Myth 6: You need to toughen up your nipples in order to breastfeed
While this might be true, you don't need to actually do anything as women's bodies are so smart that they just do it for us during pregnancy. Before your baby is even born, your body will make the area around your nipples thicken and cause the glands in your areolas to produce oils for lubrication and protection. Then once the baby has arrived and you begin breastfeeding, a surge in the hormone oxytocin will make your nipples stretchy and more pliable for your baby's mouth. Mind-boggling but true.
Myth 7: You won’t be able to produce enough milk to feed your baby if you have small breasts
You might look at other mamas with DDs and be thinking they must find it easier to breastfeed, but breast size doesn’t actually have any effect on how much milk you produce. Breast size is made up of fatty tissue, whereas the milk ducts are located in the functional tissue and that’s what grows in response to your pregnancy. So if you’re part of the small breast brigade remember it doesn't actually matter what bra size you wear, you'll be perfectly capable of providing for your little one.
Myth 8: If you feed your baby with a bottle, they’ll no longer go to the breast
This can ring true for some mamas, but generally, babies will happily feed via a bottle and the breast with no problem. If you're planning on alternating though, most breastfeeding specialists recommend waiting 6 weeks until you introduce the bottle so that your baby is comfy with feeding on the breast first.
Myth 9: Breastfeeding is easy
Maybe one of the most frustrating myths for new mamas. Breastfeeding is not easy. While it’s true that babies are born with the reflex to look for their mom's breast to feed, it doesn't make it easy. Every mom is going to have a different breastfeeding experience, and most moms will need help positioning their baby for feeding and making sure that the baby is latched on correctly.
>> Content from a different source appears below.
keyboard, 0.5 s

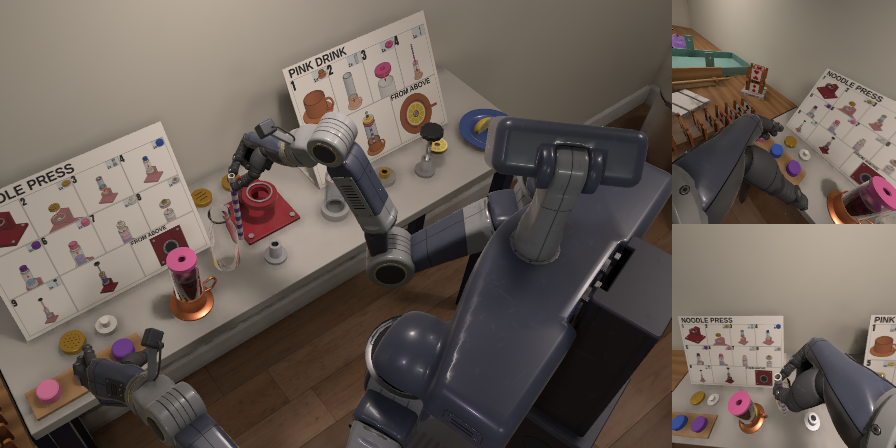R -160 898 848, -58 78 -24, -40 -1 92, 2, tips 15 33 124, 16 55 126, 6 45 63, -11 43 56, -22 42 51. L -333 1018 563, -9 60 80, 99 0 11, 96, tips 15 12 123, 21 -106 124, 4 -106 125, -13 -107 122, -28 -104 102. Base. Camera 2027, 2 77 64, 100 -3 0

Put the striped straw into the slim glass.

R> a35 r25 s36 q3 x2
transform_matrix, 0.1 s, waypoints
Modern pressures like going back to work straight away can also make breastfeeding more difficult, so go easy on yourself.
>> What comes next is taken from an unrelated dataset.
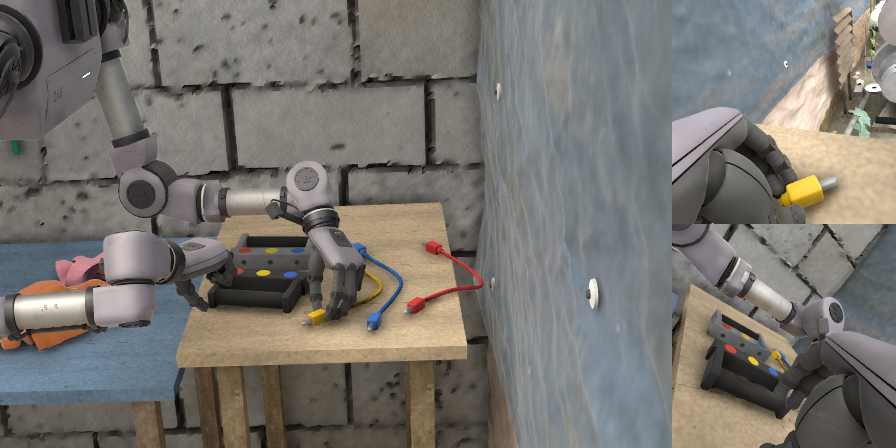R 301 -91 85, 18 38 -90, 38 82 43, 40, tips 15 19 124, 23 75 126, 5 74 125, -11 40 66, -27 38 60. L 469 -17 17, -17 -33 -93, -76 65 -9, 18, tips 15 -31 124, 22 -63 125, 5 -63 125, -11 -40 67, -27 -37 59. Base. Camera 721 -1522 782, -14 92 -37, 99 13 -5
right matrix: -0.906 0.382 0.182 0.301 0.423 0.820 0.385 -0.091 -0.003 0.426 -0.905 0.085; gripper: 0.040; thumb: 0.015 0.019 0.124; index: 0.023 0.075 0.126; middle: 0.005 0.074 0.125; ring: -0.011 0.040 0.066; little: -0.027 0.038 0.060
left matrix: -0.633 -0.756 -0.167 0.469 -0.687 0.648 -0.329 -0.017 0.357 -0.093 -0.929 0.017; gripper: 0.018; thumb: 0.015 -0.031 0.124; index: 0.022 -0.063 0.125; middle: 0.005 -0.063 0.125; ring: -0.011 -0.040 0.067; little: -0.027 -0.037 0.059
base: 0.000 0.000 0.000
Myth 10: You should clean your nipples before breastfeeding
OK so a sweaty workout can give your nipples a salty taste, and maybe a sea swim will do the same, but on the whole, there's no need to clean your nipples before breastfeeding. Cleaning them can actually neutralize a natural substance that our nipples produce which your baby can smell.
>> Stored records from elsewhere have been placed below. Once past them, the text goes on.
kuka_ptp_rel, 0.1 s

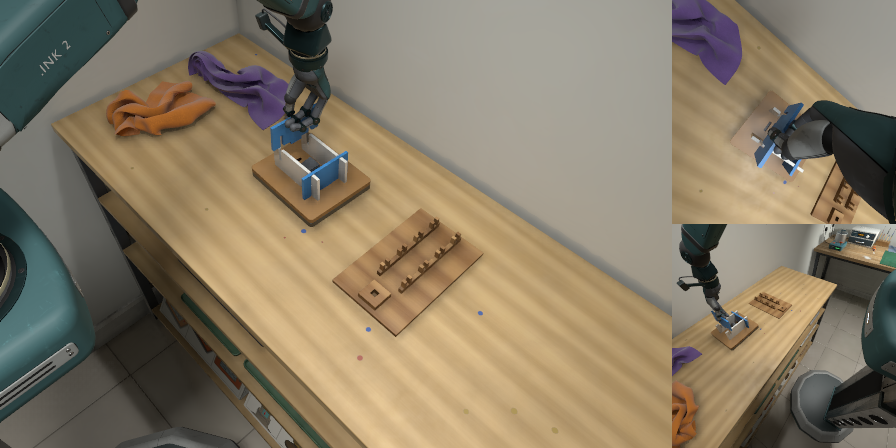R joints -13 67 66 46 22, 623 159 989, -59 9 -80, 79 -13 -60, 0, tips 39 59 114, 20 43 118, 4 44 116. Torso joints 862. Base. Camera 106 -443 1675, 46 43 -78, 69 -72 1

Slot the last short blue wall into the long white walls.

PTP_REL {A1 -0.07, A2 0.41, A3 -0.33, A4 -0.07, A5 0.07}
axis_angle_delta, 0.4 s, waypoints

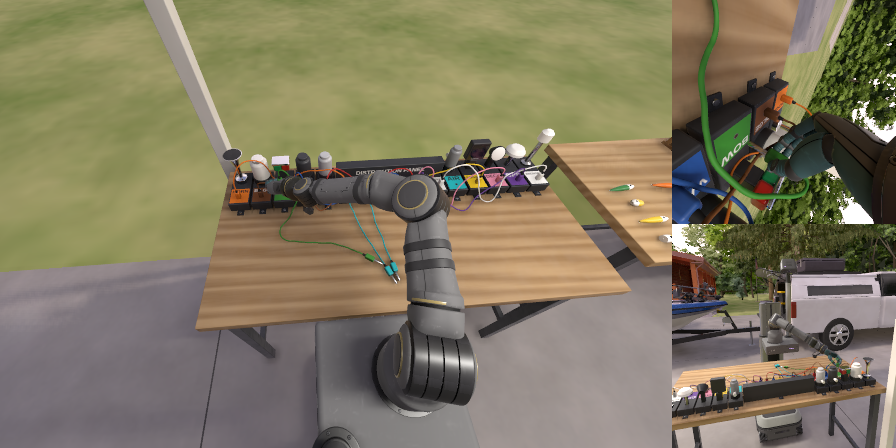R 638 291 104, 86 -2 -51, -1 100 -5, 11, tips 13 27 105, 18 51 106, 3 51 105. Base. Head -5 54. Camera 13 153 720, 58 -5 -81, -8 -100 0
Myth 11: You should only eat plain or bland foods when breastfeeding
A lot is said about the diets of breastfeeding moms, but to be honest, this just feels like another way for society to police our bodies. What you eat, on the whole, will not affect breastfeeding. Of course, we recommend eating a healthy balanced diet, but that's as much for keeping your energy levels up as it is for breastfeeding. While some foods can slightly change the flavor of breast milk, but that’s generally a good thing and can be a great way of exposing your baby to different flavors (because no one wants a fussy toddler). If you’re interested in more information regarding diets for nursing mums, we’ve got just that here. So eat those spicy chicken wings, mama. It’s all good.
Breastfeeding myths, officially busted
Much the same as most things in life, people are always going to have opinions on how things are done and often spread misinformation. As a new mom, you’ll learn that while they might be trying to help, you should go with what feels right for you and try not to get bogged down in their advice. You’ve got this mama.